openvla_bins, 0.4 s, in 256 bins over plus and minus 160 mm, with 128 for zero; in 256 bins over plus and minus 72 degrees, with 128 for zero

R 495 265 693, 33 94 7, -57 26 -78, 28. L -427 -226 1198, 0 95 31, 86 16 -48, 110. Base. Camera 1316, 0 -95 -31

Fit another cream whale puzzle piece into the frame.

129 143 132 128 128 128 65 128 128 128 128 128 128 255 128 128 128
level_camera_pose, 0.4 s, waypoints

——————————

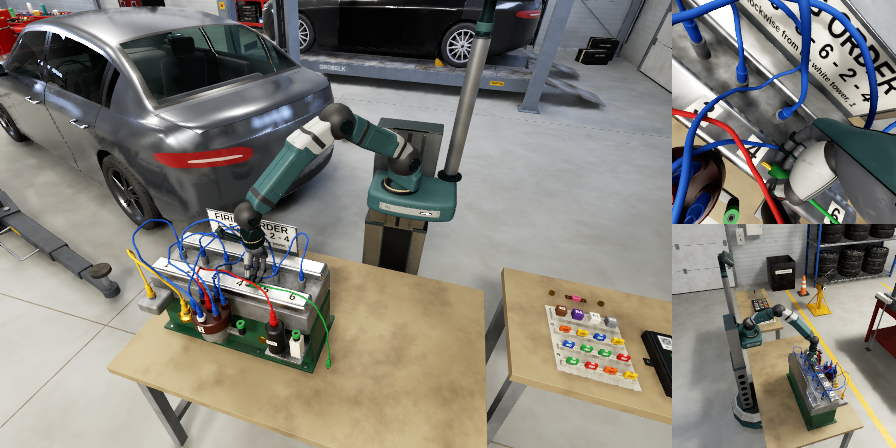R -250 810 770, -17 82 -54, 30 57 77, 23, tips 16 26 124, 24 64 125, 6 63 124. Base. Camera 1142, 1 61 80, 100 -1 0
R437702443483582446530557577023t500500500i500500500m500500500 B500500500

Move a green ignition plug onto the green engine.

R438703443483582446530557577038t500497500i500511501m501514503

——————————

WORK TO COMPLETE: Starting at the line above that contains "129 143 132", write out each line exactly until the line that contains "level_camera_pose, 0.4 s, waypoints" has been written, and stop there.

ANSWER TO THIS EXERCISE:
129 143 132 128 128 128 65 128 128 128 128 128 128 255 128 128 128
level_camera_pose, 0.4 s, waypoints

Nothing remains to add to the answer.